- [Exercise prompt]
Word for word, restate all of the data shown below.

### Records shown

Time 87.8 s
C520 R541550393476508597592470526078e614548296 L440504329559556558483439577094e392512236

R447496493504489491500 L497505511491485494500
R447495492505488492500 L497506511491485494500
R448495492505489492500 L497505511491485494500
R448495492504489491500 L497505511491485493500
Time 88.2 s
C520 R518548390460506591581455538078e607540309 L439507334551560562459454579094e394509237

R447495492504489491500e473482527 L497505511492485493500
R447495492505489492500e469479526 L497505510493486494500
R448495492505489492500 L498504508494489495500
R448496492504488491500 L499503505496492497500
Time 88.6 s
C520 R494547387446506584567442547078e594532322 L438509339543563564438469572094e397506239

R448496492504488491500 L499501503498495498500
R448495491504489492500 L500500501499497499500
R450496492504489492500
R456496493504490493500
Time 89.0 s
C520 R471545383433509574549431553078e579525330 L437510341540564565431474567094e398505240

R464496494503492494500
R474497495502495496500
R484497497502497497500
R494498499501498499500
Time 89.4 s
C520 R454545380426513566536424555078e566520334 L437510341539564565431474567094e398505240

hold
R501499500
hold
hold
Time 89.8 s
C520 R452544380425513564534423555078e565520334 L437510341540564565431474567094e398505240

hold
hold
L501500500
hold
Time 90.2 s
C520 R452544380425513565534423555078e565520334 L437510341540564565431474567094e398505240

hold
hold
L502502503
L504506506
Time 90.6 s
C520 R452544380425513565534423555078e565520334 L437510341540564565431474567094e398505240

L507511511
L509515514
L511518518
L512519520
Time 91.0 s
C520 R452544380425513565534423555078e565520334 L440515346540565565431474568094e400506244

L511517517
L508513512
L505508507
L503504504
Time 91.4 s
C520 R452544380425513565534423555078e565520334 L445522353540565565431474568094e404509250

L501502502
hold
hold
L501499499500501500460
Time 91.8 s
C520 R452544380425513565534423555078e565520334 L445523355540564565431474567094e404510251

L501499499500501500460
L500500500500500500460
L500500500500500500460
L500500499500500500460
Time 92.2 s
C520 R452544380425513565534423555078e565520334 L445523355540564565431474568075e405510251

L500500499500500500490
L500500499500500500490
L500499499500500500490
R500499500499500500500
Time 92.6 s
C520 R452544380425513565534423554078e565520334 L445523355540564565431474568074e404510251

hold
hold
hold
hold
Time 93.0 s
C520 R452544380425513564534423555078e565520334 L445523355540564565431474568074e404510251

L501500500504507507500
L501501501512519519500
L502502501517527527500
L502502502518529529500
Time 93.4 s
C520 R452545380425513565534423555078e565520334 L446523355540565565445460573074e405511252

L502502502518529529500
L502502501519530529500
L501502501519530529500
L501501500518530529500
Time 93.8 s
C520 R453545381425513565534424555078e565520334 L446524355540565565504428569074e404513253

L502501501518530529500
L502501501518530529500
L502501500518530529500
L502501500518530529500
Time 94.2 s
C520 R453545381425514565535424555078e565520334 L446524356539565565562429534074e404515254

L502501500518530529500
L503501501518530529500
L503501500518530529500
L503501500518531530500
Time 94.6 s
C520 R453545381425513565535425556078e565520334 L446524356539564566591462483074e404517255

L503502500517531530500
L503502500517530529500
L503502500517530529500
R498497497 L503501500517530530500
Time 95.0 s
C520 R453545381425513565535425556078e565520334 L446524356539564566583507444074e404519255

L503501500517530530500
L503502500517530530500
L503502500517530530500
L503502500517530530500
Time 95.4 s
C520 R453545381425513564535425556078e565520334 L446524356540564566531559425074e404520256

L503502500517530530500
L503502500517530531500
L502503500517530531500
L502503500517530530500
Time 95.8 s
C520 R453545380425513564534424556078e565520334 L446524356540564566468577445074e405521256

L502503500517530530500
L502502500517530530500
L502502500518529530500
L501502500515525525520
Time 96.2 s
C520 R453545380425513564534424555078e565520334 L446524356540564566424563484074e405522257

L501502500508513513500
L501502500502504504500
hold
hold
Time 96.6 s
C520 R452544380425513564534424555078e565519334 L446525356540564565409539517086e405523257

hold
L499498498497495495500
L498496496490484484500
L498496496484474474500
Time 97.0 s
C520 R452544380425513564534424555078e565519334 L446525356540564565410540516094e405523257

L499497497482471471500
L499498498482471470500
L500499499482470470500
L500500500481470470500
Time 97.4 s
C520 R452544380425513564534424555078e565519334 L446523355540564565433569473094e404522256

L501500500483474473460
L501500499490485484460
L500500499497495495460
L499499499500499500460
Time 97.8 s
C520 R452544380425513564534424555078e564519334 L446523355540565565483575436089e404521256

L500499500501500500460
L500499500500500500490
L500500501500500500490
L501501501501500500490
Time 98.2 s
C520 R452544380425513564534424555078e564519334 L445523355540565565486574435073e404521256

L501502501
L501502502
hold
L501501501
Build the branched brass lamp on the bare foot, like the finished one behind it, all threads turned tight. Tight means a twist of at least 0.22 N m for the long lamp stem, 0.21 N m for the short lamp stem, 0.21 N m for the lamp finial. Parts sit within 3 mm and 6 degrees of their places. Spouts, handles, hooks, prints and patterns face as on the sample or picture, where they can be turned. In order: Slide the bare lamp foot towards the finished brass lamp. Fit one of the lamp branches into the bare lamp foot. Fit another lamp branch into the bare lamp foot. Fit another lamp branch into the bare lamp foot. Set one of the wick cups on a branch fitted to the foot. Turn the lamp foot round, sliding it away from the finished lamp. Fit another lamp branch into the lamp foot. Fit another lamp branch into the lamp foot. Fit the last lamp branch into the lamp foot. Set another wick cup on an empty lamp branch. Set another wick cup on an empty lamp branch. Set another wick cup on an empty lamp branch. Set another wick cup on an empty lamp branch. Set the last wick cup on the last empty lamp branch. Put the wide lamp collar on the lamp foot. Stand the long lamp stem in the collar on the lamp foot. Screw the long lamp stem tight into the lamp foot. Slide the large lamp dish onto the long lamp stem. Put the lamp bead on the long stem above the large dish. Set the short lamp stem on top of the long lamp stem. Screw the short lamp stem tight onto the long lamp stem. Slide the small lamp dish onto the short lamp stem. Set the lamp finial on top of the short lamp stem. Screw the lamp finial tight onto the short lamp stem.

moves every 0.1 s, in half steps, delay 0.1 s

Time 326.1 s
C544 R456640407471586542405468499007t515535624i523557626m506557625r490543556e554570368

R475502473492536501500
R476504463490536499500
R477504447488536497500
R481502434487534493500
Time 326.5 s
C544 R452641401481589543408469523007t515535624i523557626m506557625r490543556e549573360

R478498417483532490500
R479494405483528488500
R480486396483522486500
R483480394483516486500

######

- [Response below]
Time 87.8 s
C520 R541550393476508597592470526078e614548296 L440504329559556558483439577094e392512236

R447496493504489491500 L497505511491485494500
R447495492505488492500 L497506511491485494500
R448495492505489492500 L497505511491485494500
R448495492504489491500 L497505511491485493500
Time 88.2 s
C520 R518548390460506591581455538078e607540309 L439507334551560562459454579094e394509237

R447495492504489491500e473482527 L497505511492485493500
R447495492505489492500e469479526 L497505510493486494500
R448495492505489492500 L498504508494489495500
R448496492504488491500 L499503505496492497500
Time 88.6 s
C520 R494547387446506584567442547078e594532322 L438509339543563564438469572094e397506239

R448496492504488491500 L499501503498495498500
R448495491504489492500 L500500501499497499500
R450496492504489492500
R456496493504490493500
Time 89.0 s
C520 R471545383433509574549431553078e579525330 L437510341540564565431474567094e398505240

R464496494503492494500
R474497495502495496500
R484497497502497497500
R494498499501498499500
Time 89.4 s
C520 R454545380426513566536424555078e566520334 L437510341539564565431474567094e398505240

hold
R501499500
hold
hold
Time 89.8 s
C520 R452544380425513564534423555078e565520334 L437510341540564565431474567094e398505240

hold
hold
L501500500
hold
Time 90.2 s
C520 R452544380425513565534423555078e565520334 L437510341540564565431474567094e398505240

hold
hold
L502502503
L504506506
Time 90.6 s
C520 R452544380425513565534423555078e565520334 L437510341540564565431474567094e398505240

L507511511
L509515514
L511518518
L512519520
Time 91.0 s
C520 R452544380425513565534423555078e565520334 L440515346540565565431474568094e400506244

L511517517
L508513512
L505508507
L503504504
Time 91.4 s
C520 R452544380425513565534423555078e565520334 L445522353540565565431474568094e404509250

L501502502
hold
hold
L501499499500501500460
Time 91.8 s
C520 R452544380425513565534423555078e565520334 L445523355540564565431474567094e404510251

L501499499500501500460
L500500500500500500460
L500500500500500500460
L500500499500500500460
Time 92.2 s
C520 R452544380425513565534423555078e565520334 L445523355540564565431474568075e405510251

L500500499500500500490
L500500499500500500490
L500499499500500500490
R500499500499500500500
Time 92.6 s
C520 R452544380425513565534423554078e565520334 L445523355540564565431474568074e404510251

hold
hold
hold
hold
Time 93.0 s
C520 R452544380425513564534423555078e565520334 L445523355540564565431474568074e404510251

L501500500504507507500
L501501501512519519500
L502502501517527527500
L502502502518529529500
Time 93.4 s
C520 R452545380425513565534423555078e565520334 L446523355540565565445460573074e405511252

L502502502518529529500
L502502501519530529500
L501502501519530529500
L501501500518530529500
Time 93.8 s
C520 R453545381425513565534424555078e565520334 L446524355540565565504428569074e404513253

L502501501518530529500
L502501501518530529500
L502501500518530529500
L502501500518530529500
Time 94.2 s
C520 R453545381425514565535424555078e565520334 L446524356539565565562429534074e404515254

L502501500518530529500
L503501501518530529500
L503501500518530529500
L503501500518531530500
Time 94.6 s
C520 R453545381425513565535425556078e565520334 L446524356539564566591462483074e404517255

L503502500517531530500
L503502500517530529500
L503502500517530529500
R498497497 L503501500517530530500
Time 95.0 s
C520 R453545381425513565535425556078e565520334 L446524356539564566583507444074e404519255

L503501500517530530500
L503502500517530530500
L503502500517530530500
L503502500517530530500
Time 95.4 s
C520 R453545381425513564535425556078e565520334 L446524356540564566531559425074e404520256

L503502500517530530500
L503502500517530531500
L502503500517530531500
L502503500517530530500
Time 95.8 s
C520 R453545380425513564534424556078e565520334 L446524356540564566468577445074e405521256

L502503500517530530500
L502502500517530530500
L502502500518529530500
L501502500515525525520
Time 96.2 s
C520 R453545380425513564534424555078e565520334 L446524356540564566424563484074e405522257

L501502500508513513500
L501502500502504504500
hold
hold
Time 96.6 s
C520 R452544380425513564534424555078e565519334 L446525356540564565409539517086e405523257

hold
L499498498497495495500
L498496496490484484500
L498496496484474474500
Time 97.0 s
C520 R452544380425513564534424555078e565519334 L446525356540564565410540516094e405523257

L499497497482471471500
L499498498482471470500
L500499499482470470500
L500500500481470470500
Time 97.4 s
C520 R452544380425513564534424555078e565519334 L446523355540564565433569473094e404522256

L501500500483474473460
L501500499490485484460
L500500499497495495460
L499499499500499500460
Time 97.8 s
C520 R452544380425513564534424555078e564519334 L446523355540565565483575436089e404521256

L500499500501500500460
L500499500500500500490
L500500501500500500490
L501501501501500500490
Time 98.2 s
C520 R452544380425513564534424555078e564519334 L445523355540565565486574435073e404521256

L501502501
L501502502
hold
L501501501
Build the branched brass lamp on the bare foot, like the finished one behind it, all threads turned tight. Tight means a twist of at least 0.22 N m for the long lamp stem, 0.21 N m for the short lamp stem, 0.21 N m for the lamp finial. Parts sit within 3 mm and 6 degrees of their places. Spouts, handles, hooks, prints and patterns face as on the sample or picture, where they can be turned. In order: Slide the bare lamp foot towards the finished brass lamp. Fit one of the lamp branches into the bare lamp foot. Fit another lamp branch into the bare lamp foot. Fit another lamp branch into the bare lamp foot. Set one of the wick cups on a branch fitted to the foot. Turn the lamp foot round, sliding it away from the finished lamp. Fit another lamp branch into the lamp foot. Fit another lamp branch into the lamp foot. Fit the last lamp branch into the lamp foot. Set another wick cup on an empty lamp branch. Set another wick cup on an empty lamp branch. Set another wick cup on an empty lamp branch. Set another wick cup on an empty lamp branch. Set the last wick cup on the last empty lamp branch. Put the wide lamp collar on the lamp foot. Stand the long lamp stem in the collar on the lamp foot. Screw the long lamp stem tight into the lamp foot. Slide the large lamp dish onto the long lamp stem. Put the lamp bead on the long stem above the large dish. Set the short lamp stem on top of the long lamp stem. Screw the short lamp stem tight onto the long lamp stem. Slide the small lamp dish onto the short lamp stem. Set the lamp finial on top of the short lamp stem. Screw the lamp finial tight onto the short lamp stem.

moves every 0.1 s, in half steps, delay 0.1 s

Time 326.1 s
C544 R456640407471586542405468499007t515535624i523557626m506557625r490543556e554570368

R475502473492536501500
R476504463490536499500
R477504447488536497500
R481502434487534493500
Time 326.5 s
C544 R452641401481589543408469523007t515535624i523557626m506557625r490543556e549573360

R478498417483532490500
R479494405483528488500
R480486396483522486500
R483480394483516486500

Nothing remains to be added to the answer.